Inside, they found themselves on a shakily illuminated underground stream. Fake rock walls reared up on either side of them. Indirect red lights shed a hellish, fitful illumination, bathing their frowning faces. Rusty, ill-smelling water lapped and sucked at the boat's knifing bow.
The the song began.
"Yo Ho Ho and a bucket of blood. . . "
"That is not how the song goes," murmured Chiun suspiciously.
"I don't give a hoot," Remo growled. "Anything to erase that other stupid song.
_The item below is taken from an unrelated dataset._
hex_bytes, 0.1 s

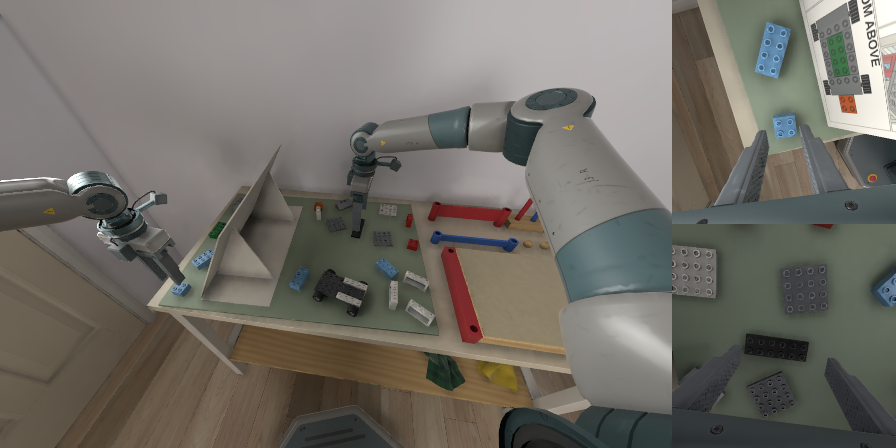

I can't get it out of my mind."
"What other stupid song?" Chiun demanded.
" 'It's a short, short life, don't you know?' " Remo sang.
Chiun looked puzzled. "That is not how that song goes, either."
"Sue the management. I'm just here for the ride," Remo said sourly.
They passed under an overhang of rock, and a mechanical pirate lowered his stockinged head and brought an arm slowly toward them. The hand clutched an antique flintlock.
"Watch it, Little Father!" Remo warned.
A shot disturbed the air. The pistol blossomed in a flash of fire, and a hard round ball like a lead grape whistled past them, to punch a hole in a papier-mache outcropping.
As the boat slid by, Remo stood up and took hold of the pirate's head. He twisted. A spark flew out of the pirate's grinning mouth and when Remo sat down again, he was holding the corsair's glassy-eyed head.
The Master of Sinanju looked his question.
"Souvenir," Remo said nonchalantly.
"It is my pirate you have beheaded," Chiun said thinly.